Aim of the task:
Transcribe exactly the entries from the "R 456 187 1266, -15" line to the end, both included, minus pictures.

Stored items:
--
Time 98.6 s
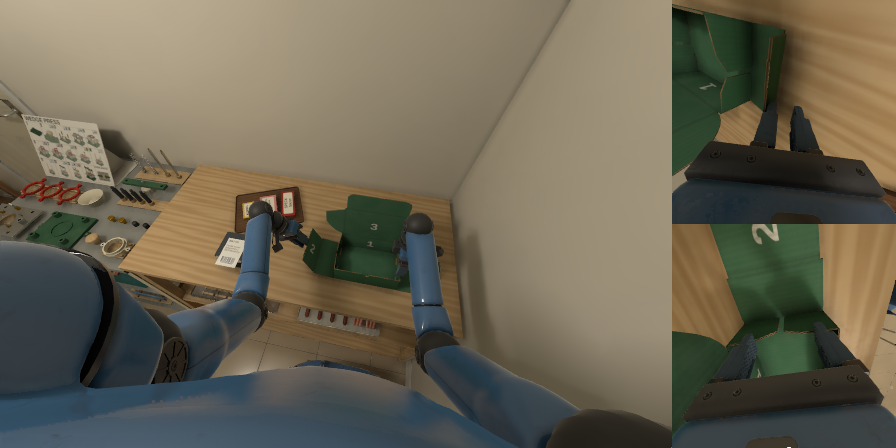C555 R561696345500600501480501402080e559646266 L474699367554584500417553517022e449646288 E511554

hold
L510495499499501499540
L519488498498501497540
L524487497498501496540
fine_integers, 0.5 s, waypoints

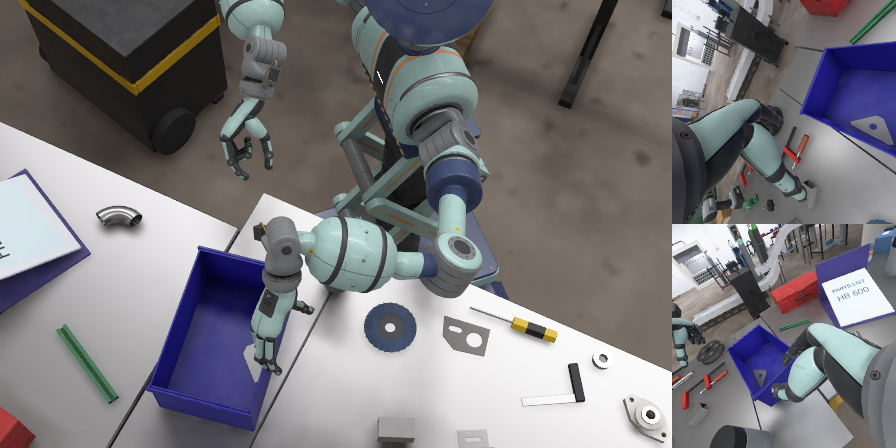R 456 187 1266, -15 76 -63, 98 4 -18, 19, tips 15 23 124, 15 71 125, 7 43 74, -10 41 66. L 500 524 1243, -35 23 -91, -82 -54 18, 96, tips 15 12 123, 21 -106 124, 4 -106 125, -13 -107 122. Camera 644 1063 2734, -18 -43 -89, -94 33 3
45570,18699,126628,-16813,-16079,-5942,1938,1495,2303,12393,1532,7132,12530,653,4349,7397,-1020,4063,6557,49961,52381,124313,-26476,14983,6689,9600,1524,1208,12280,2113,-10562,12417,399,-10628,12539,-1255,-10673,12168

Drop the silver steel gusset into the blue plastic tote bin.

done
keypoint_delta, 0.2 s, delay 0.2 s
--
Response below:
R 456 187 1266, -15 76 -63, 98 4 -18, 19, tips 15 23 124, 15 71 125, 7 43 74, -10 41 66. L 500 524 1243, -35 23 -91, -82 -54 18, 96, tips 15 12 123, 21 -106 124, 4 -106 125, -13 -107 122. Camera 644 1063 2734, -18 -43 -89, -94 33 3
45570,18699,126628,-16813,-16079,-5942,1938,1495,2303,12393,1532,7132,12530,653,4349,7397,-1020,4063,6557,49961,52381,124313,-26476,14983,6689,9600,1524,1208,12280,2113,-10562,12417,399,-10628,12539,-1255,-10673,12168

Drop the silver steel gusset into the blue plastic tote bin.

done
keypoint_delta, 0.2 s, delay 0.2 s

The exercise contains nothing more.